Cloud-based remote access to the rescue!
To mitigate the risks associated with VPNs and desktop sharing apps, real estate owners and operators should consider cloud-based remote access. These platforms compliment a zero-trust architecture by providing a single secure tunnel from known cloud infrastructure, instead of multiple connections per user connections with VPNs. This approach offers numerous advantages:
- Stronger authentication: Cloud-base remote access solutions use bookended certificates to provide a higher level of authentication than username/password combinations. Certificates are less susceptible to phishing attacks and can also be combined with other authentication factors for increased security, reducing the risk of unauthorized access to smart building OT systems.
- Fine-grained access control: Cloud-based remote access solutions allow for the implementation of granular access controls, ensuring that users have access only to the specific devices and resources they need to perform their tasks in smart buildings.
- Simplified management: Cloud-based solutions typically offer centralized management, making it easier to monitor and control remote access across the organization. This can help prevent misconfigurations and reduce the risk of unauthorized access in smart buildings.
- Enhanced security: Cloud-based solutions often include built-in security features, such as data encryption, intrusion detection, and monitoring capabilities, further bolstering the organization’s security posture in the smart building sector.

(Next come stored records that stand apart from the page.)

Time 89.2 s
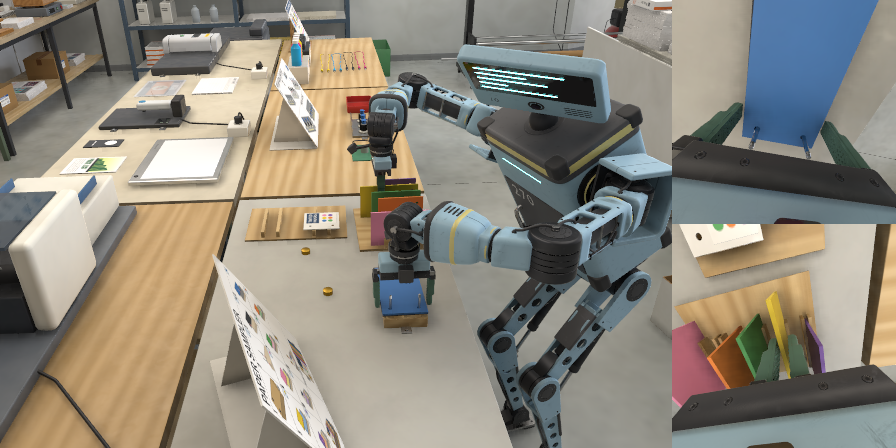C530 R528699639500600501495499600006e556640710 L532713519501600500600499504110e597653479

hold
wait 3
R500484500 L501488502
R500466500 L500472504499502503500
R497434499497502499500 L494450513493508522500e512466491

- Scalability: Cloud-based remote access solutions can easily scale to accommodate the changing needs of real estate owners and operators, whether it’s expanding their remote workforce or adjusting to fluctuations in demand for access to OT systems in smart buildings.
- Improved performance: Cloud-based remote access solutions can offer better performance than traditional VPNs, ensuring that latency and bandwidth constraints do not negatively impact OT system performance in smart buildings.
In today’s hyperconnected world, real estate owners and operators must carefully consider the cybersecurity risks associated with remote access to operational technology systems in smart buildings. While VPNs and desktop sharing apps like TeamViewer have traditionally been popular choices for remote access, they come with significant security vulnerabilities that can expose organizations to data breaches and other cyber threats.
To address these risks, real estate owners and operators should consider adopting a cloud-based remote access solution that uses bookended certificates for enhanced security. This approach offers a more secure, scalable, and manageable solution that enables organizations to provide remote access to their OT systems in smart buildings without compromising on security.
By making the shift to a cloud-based remote access solution with bookended certificates, real estate owners and operators can effectively mitigate the risks associated with VPNs and desktop sharing apps, protecting their critical OT systems in smart buildings and ensuring the continued success and security of their operations.